MCP clients attach to individual agents, not to the workforce graph. After init, use:
af mcp-clients list --name-contains "google sheets" --fields id,name --json
af mcp-clients inspect --id <mcp_id> --json # Check pattern before attach
af agent update --agent-id <agent_id> --patch --body '{"mcp_clients":[{"mcp_client_id":"<id>","run_behavior":"auto_run","tools":{}}]}' --json
See the agenticflow-mcp skill for the Pipedream vs Composio write-safety distinction.

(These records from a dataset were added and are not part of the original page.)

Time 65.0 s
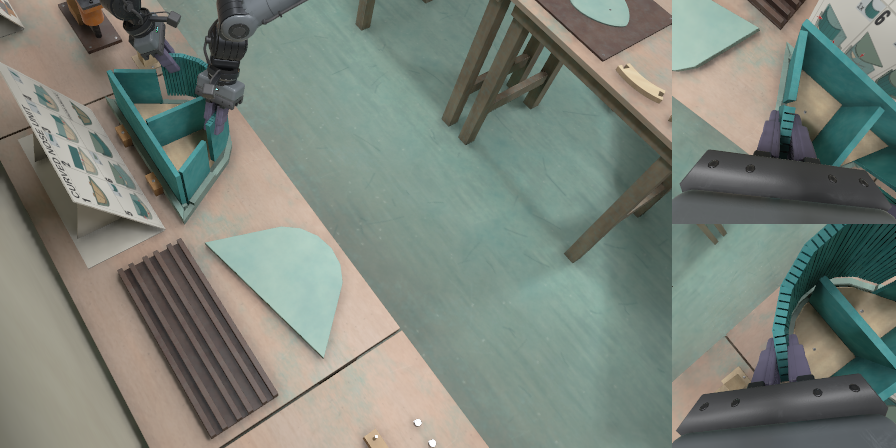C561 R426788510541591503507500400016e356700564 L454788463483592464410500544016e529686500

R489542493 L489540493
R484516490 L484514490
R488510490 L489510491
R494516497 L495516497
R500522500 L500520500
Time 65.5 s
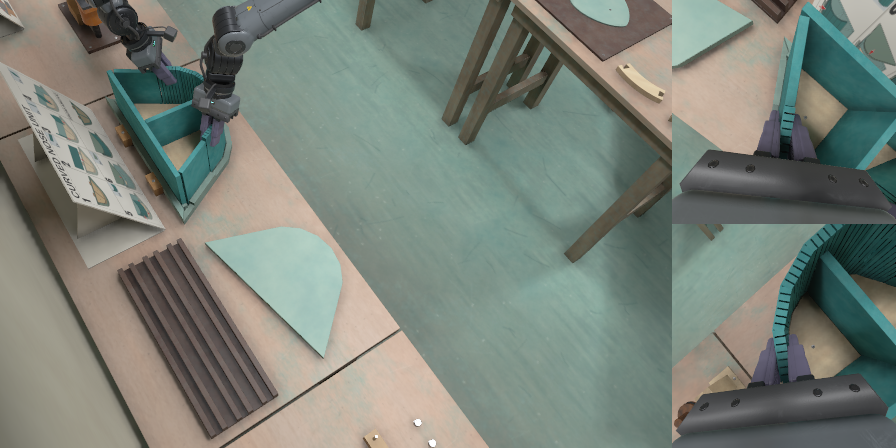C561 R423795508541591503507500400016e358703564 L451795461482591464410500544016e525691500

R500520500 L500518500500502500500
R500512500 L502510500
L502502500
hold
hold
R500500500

Workforces + agents are billed while they exist. Delete test deploys:
af workforce delete --workforce-id <id> --json
# For each auto-created agent id captured from init:
af agent delete --agent-id <id> --json
Both return {"schema":"agenticflow.delete.v1","deleted":true,"id":"...","resource":"..."} on success.
All API errors return {schema: "agenticflow.error.v1", code, message, hint, details}. Read hint first — it points at the recovery command (e.g. af <resource> list on a 404). For 422s, inspect details.payload.detail for field-level errors.
workforce run occasionally returns a backend Failed to retrieve user info for user_id: api_key:... 400 — this is a known server-side issue with API-key auth, not a CLI bug.